Any student who may need an accommodation because of any disability should contact MSU’s Resource Center for Persons with Disabilities (http://rcpd.msu.edu/) at 130 Bessey Hall within the first two weeks to provide me with information for proper accommodation. If you have any questions please feel free to contact them or ask me, all information and documentation will be kept confidential.


Final Caveat

This course hopefully will not deviate from what is written above, but the instructor reserves the right to modify anything within the syllabus as necessary to improve your learning experience. Any changes to the syllabus will be communicated via email and posted in D2L.


Semester Schedule

Find below a detailed overview of the semester, including the topics of lecture, assigned readings, and due dates for each module.


Introduction: May 17-21

Learning Goals

• Understand setup and expectations and of class

• Download and install the R programming language

• Download and install the application RStudio

Readings

• “We are All Social Scientists Now”

• “History and Overview of R” (Chp 2 of Roger Peng’s R Programming for Data Science).

Note: Intro


Module 1: May 24-28

Learning Goals

• Learn the basics of R

• Create objects and vectors

• Create very simple plots

Readings

• Starting out in R (Click here to access Chp 1 of Introduction to R by Paul Harrison)

• Wickham Style Guide

Quiz and Assignment Due May 31 by 11:59pm.


Module 2: May 31-June 4

Learning Goals

• Import data and summarize variables

• Subset variables and datasets

• Create new variables

• Deal with missing values

• Plot variables

Readings

• Data Types (Click here to access Chp 2.4 from Introduction to Data Science by Rafael A. Irizarry)

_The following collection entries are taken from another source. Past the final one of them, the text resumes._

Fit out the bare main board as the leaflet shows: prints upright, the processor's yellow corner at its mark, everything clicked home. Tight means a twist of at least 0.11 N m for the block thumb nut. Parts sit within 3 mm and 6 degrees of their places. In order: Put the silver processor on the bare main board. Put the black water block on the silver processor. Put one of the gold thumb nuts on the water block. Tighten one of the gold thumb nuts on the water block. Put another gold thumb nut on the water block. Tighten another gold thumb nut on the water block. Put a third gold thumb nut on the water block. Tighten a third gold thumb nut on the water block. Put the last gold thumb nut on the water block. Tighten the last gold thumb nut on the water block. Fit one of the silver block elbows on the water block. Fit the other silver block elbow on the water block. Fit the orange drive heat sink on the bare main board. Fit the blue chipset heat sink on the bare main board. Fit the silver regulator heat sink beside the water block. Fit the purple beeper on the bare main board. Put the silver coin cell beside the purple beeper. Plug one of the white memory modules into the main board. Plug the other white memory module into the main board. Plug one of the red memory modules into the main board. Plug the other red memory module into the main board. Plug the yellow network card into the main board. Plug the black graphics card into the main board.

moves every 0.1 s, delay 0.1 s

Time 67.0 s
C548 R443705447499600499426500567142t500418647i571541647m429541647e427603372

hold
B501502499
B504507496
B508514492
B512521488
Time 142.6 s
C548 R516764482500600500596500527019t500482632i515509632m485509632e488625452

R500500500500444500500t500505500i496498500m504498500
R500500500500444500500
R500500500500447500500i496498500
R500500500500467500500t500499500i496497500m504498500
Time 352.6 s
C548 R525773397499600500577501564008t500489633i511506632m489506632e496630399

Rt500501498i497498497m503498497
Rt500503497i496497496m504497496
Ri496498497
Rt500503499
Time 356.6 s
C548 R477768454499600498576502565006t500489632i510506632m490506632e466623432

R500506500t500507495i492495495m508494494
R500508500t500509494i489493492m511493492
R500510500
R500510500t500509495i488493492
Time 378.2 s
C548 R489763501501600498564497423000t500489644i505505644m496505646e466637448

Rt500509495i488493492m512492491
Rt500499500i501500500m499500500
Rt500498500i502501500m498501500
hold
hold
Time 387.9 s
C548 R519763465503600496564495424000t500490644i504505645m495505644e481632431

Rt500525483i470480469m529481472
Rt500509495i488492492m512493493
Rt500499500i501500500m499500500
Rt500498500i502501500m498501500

Quiz and Assignment Due June 7 by 11:59pm.


Module 3: June 7-11

Learning Goals

• Understand measures of central tendency and dispersion

• Difference in means tests and correlations

• Tests for statistical significance

Readings

Click here to access Statistical Significance – Introduction to Psychology

Quiz and Assignment Due June 14 by 11:59pm.


Module 4: June 14-18

Learning Goals

• Rules for effective data visualization

• Using package ggplot2 to make publication-quality graphics

Readings

• Click here to access A Brief Guide to Designing Effective Figures for the Scientific Paper

• Click here to access Do’s and Don’ts for Effective Graphs

Quiz and Assignment Due June 21 by 11:59pm.


Module 5: June 21-25

Learning Goals

• Quickly make multiple calculations using loops

• Create new variables with ifelse statements

• Use the apply function

• Introduction to tidyverse

Readings

Click here to access Intro to dplyr (Chp 3 from A Gradual Introduction to the Tidyverse by Ismay & Laderas)

Quiz and Assignment Due June 28 by 11:59pm.